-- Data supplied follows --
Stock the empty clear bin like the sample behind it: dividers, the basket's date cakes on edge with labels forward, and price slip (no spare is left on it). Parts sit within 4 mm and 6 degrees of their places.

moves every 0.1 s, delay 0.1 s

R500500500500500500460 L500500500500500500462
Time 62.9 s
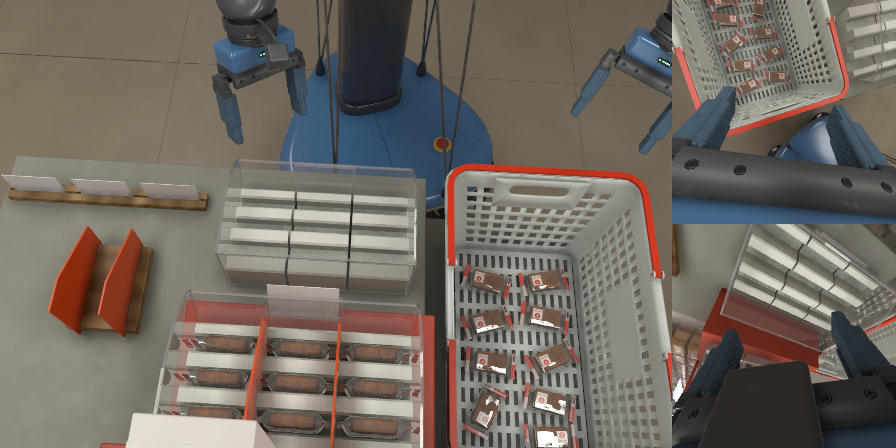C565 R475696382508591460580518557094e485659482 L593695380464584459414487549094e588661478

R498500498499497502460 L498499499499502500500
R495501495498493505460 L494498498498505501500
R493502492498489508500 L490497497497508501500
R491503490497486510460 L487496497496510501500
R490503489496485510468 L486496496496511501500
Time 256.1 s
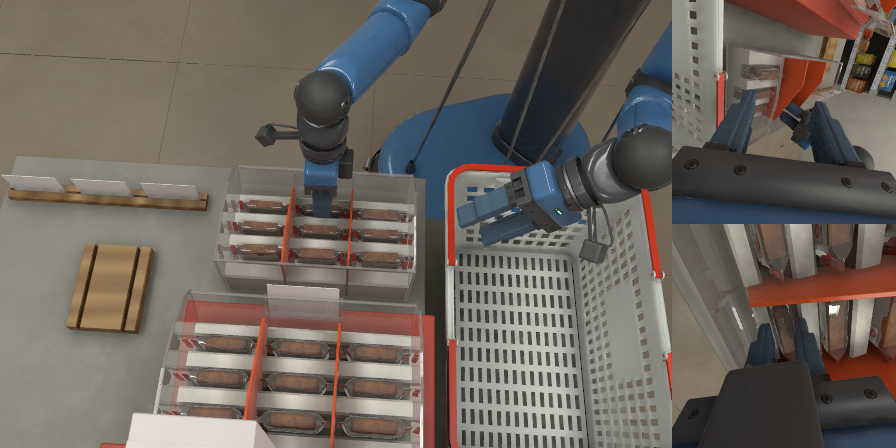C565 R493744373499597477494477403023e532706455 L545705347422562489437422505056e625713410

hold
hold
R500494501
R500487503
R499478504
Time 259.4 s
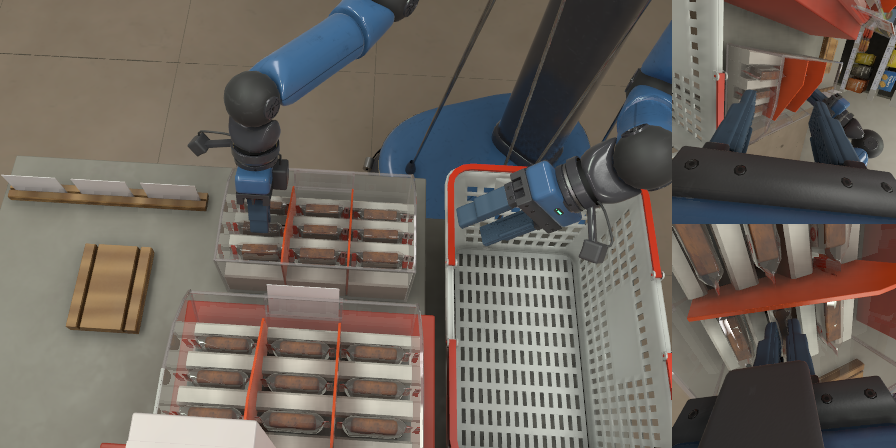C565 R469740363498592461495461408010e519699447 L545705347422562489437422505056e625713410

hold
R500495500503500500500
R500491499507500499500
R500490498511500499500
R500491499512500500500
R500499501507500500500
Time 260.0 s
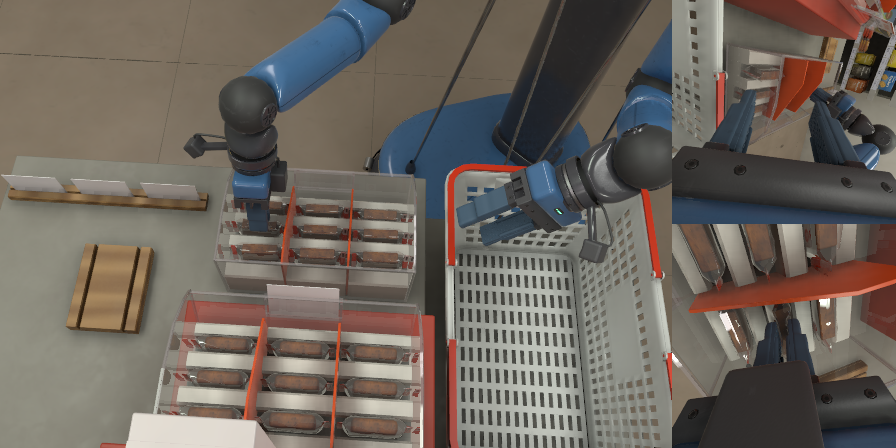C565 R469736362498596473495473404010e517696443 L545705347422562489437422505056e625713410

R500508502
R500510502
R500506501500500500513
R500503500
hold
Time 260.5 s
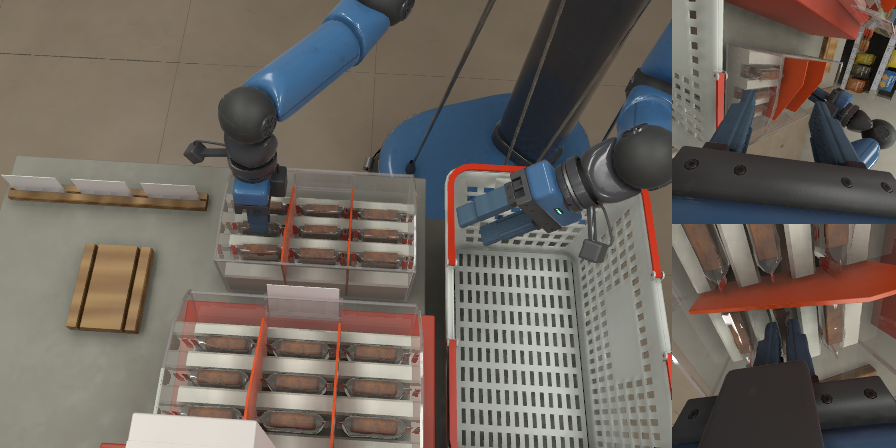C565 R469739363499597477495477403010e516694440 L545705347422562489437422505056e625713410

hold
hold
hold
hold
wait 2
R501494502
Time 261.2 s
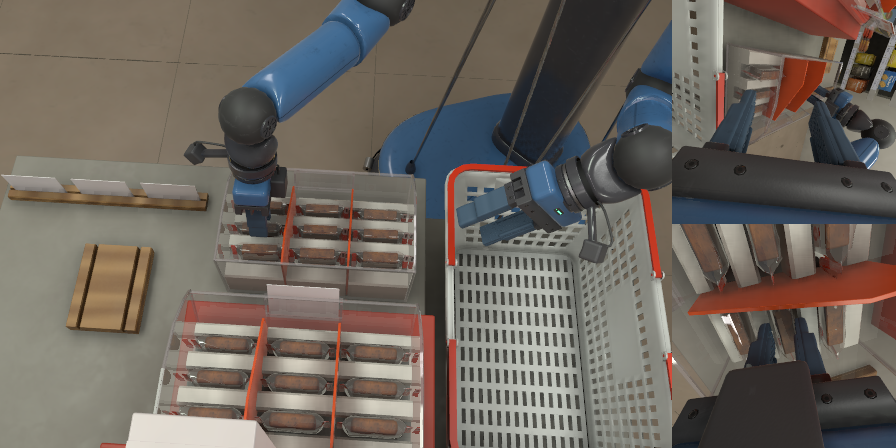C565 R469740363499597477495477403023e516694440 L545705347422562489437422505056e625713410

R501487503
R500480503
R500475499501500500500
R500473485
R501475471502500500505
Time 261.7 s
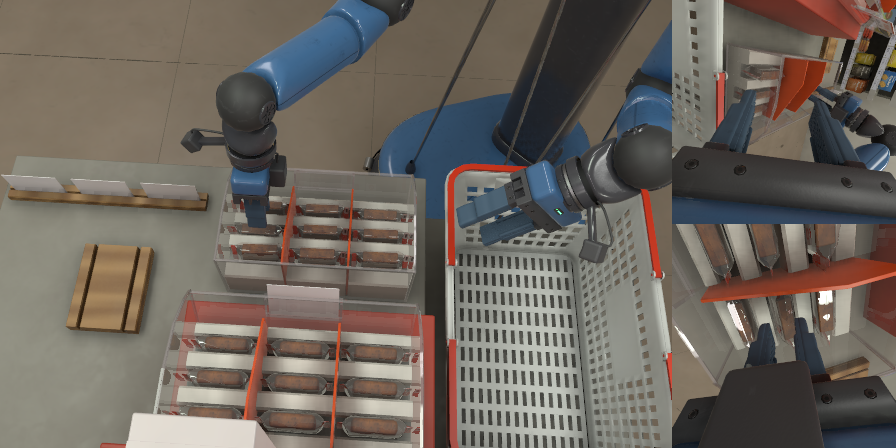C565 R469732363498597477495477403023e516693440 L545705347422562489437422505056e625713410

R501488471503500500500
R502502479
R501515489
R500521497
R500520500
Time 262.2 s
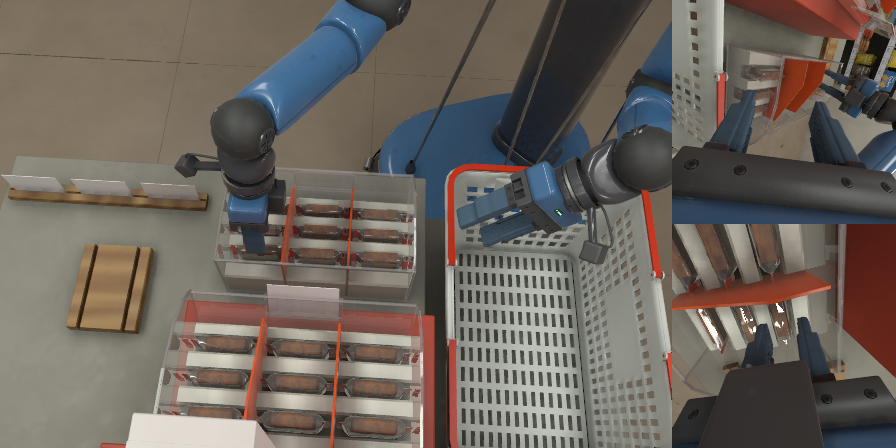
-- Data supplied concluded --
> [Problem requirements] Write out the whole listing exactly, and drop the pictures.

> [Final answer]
Stock the empty clear bin like the sample behind it: dividers, the basket's date cakes on edge with labels forward, and price slip (no spare is left on it). Parts sit within 4 mm and 6 degrees of their places.

moves every 0.1 s, delay 0.1 s

R500500500500500500460 L500500500500500500462
Time 62.9 s
C565 R475696382508591460580518557094e485659482 L593695380464584459414487549094e588661478

R498500498499497502460 L498499499499502500500
R495501495498493505460 L494498498498505501500
R493502492498489508500 L490497497497508501500
R491503490497486510460 L487496497496510501500
R490503489496485510468 L486496496496511501500
Time 256.1 s
C565 R493744373499597477494477403023e532706455 L545705347422562489437422505056e625713410

hold
hold
R500494501
R500487503
R499478504
Time 259.4 s
C565 R469740363498592461495461408010e519699447 L545705347422562489437422505056e625713410

hold
R500495500503500500500
R500491499507500499500
R500490498511500499500
R500491499512500500500
R500499501507500500500
Time 260.0 s
C565 R469736362498596473495473404010e517696443 L545705347422562489437422505056e625713410

R500508502
R500510502
R500506501500500500513
R500503500
hold
Time 260.5 s
C565 R469739363499597477495477403010e516694440 L545705347422562489437422505056e625713410

hold
hold
hold
hold
wait 2
R501494502
Time 261.2 s
C565 R469740363499597477495477403023e516694440 L545705347422562489437422505056e625713410

R501487503
R500480503
R500475499501500500500
R500473485
R501475471502500500505
Time 261.7 s
C565 R469732363498597477495477403023e516693440 L545705347422562489437422505056e625713410

R501488471503500500500
R502502479
R501515489
R500521497
R500520500
Time 262.2 s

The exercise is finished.